Application execution times in seconds on the Clump and a 32-processor NOW appear in Table 6. The NOW uses the single-protocol Myrinet implementation. The bottom section of the table provides information on the communication load balance between processors for each EM3D run; each entry represents the range across processors of time spent in the communication phase. The effect of the processor to NIC balance in our system is apparent in the degradation of 3D FFT performance, which takes 209% (a factor of three) longer on the Clump than on the NOW. The communication-bound CON run is also affected by the sharing of network resources, requiring 95% more time on the Clump. For the computation-bound CON run, the 108% slowdown on the Clump results from a combination of the memory latency penalty and the processor to NIC balance. The EM3D runs demonstrate the effect of the bulk synchronous style on execution time. In each case, execution time is limited by the slowest of the processors. The benefit of the improved layout in generating less network traffic is enhanced by the processor to NIC balance, leading to a 30% improvement in execution time.
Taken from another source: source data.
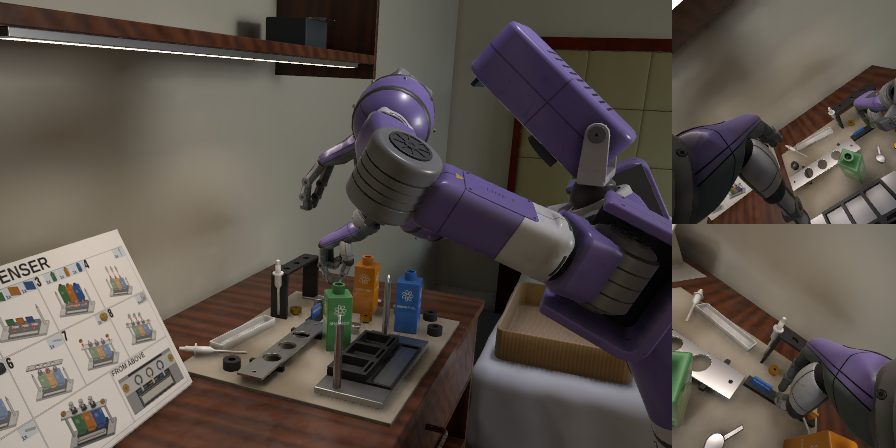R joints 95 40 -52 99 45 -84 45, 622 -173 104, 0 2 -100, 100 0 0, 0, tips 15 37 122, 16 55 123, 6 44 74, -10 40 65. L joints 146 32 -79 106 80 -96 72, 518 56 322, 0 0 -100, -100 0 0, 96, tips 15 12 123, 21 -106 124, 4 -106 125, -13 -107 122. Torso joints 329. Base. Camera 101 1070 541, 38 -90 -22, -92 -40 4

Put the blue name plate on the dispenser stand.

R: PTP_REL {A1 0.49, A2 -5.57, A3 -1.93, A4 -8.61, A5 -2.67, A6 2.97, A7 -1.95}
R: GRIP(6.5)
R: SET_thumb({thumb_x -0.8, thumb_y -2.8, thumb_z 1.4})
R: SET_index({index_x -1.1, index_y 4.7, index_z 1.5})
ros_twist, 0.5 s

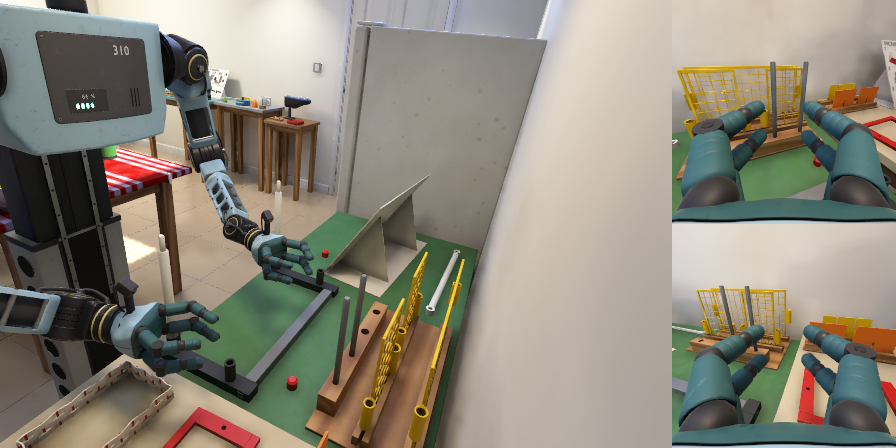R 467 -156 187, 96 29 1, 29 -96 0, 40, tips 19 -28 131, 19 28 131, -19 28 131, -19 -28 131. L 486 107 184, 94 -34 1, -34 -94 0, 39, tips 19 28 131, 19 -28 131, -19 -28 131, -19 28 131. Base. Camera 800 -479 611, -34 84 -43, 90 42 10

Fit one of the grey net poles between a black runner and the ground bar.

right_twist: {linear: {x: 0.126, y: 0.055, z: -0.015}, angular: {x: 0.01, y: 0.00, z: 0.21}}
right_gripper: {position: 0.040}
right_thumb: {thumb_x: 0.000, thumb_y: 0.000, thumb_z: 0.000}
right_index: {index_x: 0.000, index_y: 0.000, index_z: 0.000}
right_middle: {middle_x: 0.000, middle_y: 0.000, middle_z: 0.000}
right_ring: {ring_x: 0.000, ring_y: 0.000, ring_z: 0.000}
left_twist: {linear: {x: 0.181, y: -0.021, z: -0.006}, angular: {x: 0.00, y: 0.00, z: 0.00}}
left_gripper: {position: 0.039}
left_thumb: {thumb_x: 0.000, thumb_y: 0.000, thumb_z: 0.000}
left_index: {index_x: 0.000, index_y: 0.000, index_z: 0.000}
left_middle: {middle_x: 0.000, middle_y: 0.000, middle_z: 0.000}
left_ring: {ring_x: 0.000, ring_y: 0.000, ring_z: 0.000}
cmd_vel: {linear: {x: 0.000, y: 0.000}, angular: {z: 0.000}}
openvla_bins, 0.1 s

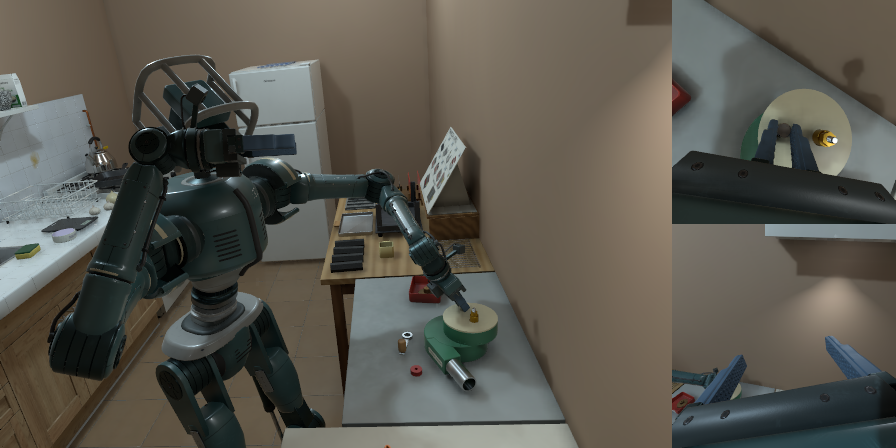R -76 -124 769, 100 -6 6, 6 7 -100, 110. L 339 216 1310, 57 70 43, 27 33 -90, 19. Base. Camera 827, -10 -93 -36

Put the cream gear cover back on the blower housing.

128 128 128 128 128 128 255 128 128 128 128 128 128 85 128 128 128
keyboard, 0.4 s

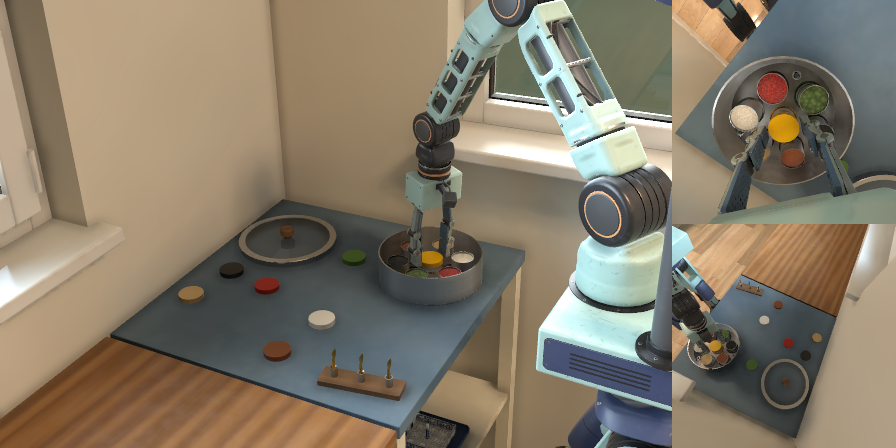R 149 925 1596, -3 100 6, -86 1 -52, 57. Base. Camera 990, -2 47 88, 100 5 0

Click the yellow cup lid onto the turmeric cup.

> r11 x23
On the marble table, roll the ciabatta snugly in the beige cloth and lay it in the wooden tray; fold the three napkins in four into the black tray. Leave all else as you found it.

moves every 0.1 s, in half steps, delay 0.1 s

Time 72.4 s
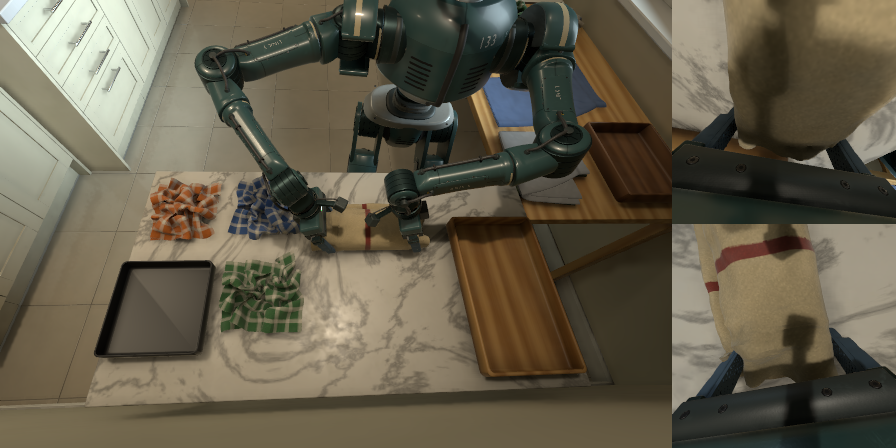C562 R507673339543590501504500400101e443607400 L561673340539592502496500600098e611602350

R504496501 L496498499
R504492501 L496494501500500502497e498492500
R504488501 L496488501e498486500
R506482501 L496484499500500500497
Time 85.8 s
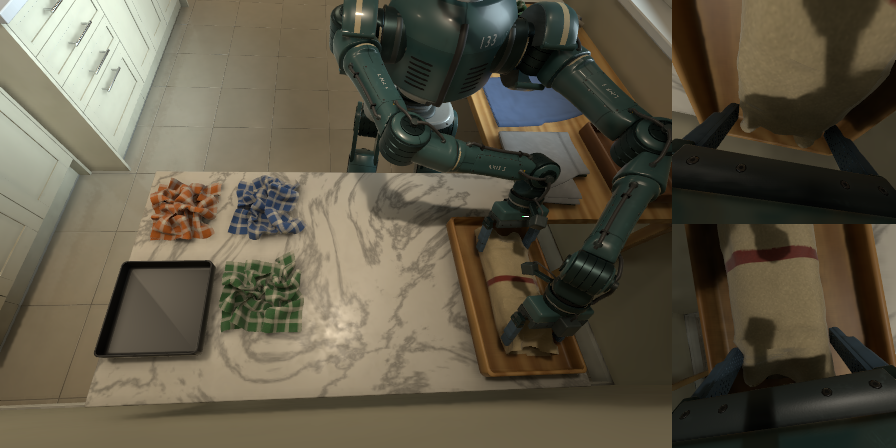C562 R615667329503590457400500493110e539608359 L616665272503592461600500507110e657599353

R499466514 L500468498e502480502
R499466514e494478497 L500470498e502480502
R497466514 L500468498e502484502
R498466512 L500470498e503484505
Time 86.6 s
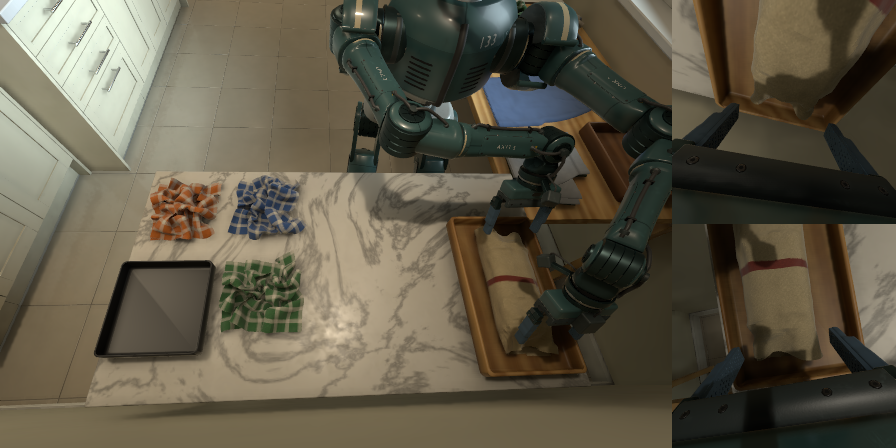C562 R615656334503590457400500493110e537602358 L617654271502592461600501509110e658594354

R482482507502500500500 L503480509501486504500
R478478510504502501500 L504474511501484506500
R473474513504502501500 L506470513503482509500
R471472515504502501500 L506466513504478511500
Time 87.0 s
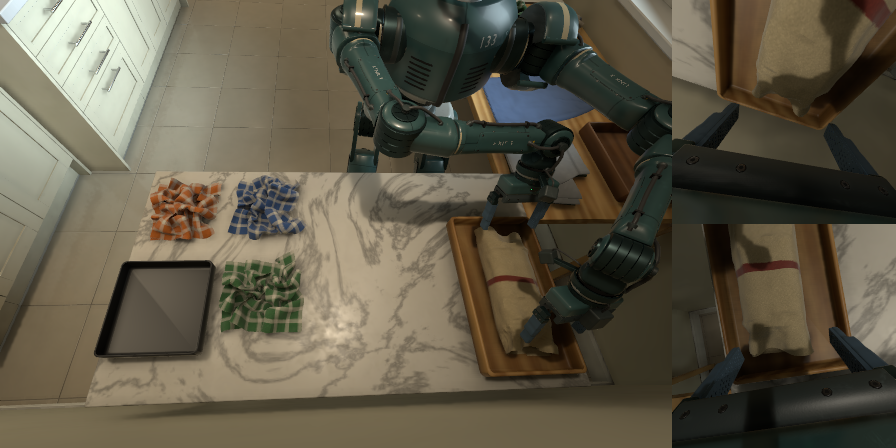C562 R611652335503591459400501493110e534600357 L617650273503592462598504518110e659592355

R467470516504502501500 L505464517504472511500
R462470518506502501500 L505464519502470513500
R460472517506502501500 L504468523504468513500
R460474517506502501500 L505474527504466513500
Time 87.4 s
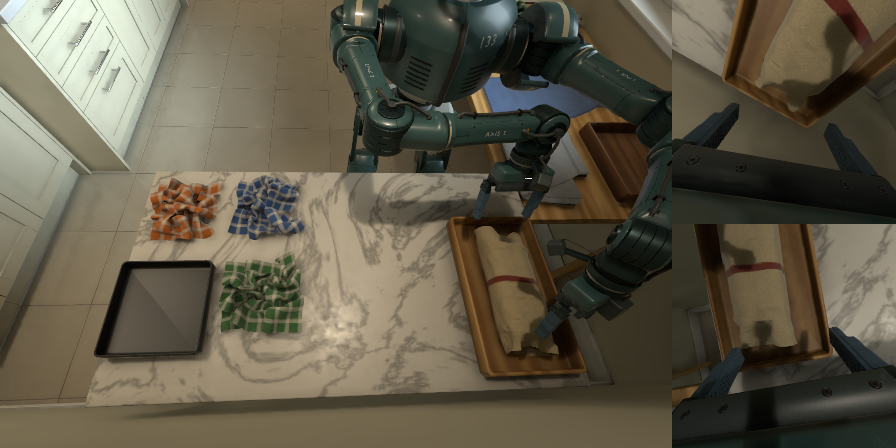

For the NOW, the naive layout proves superior due to bandwidth thinning in the upper regions of the tree network connecting the NOW. Machines in the same sub-branch of the NOW network enjoy greater aggregate bandwidth than do machines in different branches, and the naive layout takes better advantage of this arrangement. Comparing the best EM3D result on each platform, the Clump finishes in 21% less time.

Run Clump
(4 8-way SMP's)
(32 processors)
3D FFT 6.8 2.2
CON/comm 15 7.7
CON/comp 2.7 1.3
EM3D/naive 54 48
EM3D/good 38 52
EM3D/naive bal. 28 to 52 25 to 47
EM3D/good bal. 5.5 to 37 28 to 51

Table 6: Application execution times and balance in seconds. The Clump's smaller per-processor network bandwidth restricts performance for both 3D FFT and the CON runs. The EM3D run with poor virtual processor layout typifies performance for bulk synchronous programs. The improved layout obtains superior performance by reducing network traffic.


Clumps promise significant performance gains to applications that can reap the benefits of fast communication, but their full potential may be difficult to achieve. In a NOW, bandwidth scales implicitly with the number of machines, but the balance of processors to NIC's in an SMP must be considered more carefully. The presence of multiple I/O buses is critical, and some applications may require a one-to-one processor to NIC relationship to achieve performance. Alternatively, an SMP may be equipped with a single, large interface, provided the cost of such a device is not prohibitive.

Also critical to performance is the aggregate memory bandwidth of each SMP. Underpopulation of the memory banks in our Clump results in an artificially low limit and severely restricts the performance of some applications. While the problem is not inherent in our system, it is one that future systems must remember to avoid: for large computational problems, caches do not always adequately buffer memory accesses.

The bulk synchronous style of programming has achieved some degree of popularity for parallel programming. When using a Clump, a programmer must put in a greater effort to balance the load between processors. Optimization of the virtual processor layout onto the Clump is a good first step.

Related Work

We have investigated issues related to efficient message-passing through both shared memory and the network within a Clump. The literature pertaining to Clumps is still fairly limited, but covers quite a wide range of topics.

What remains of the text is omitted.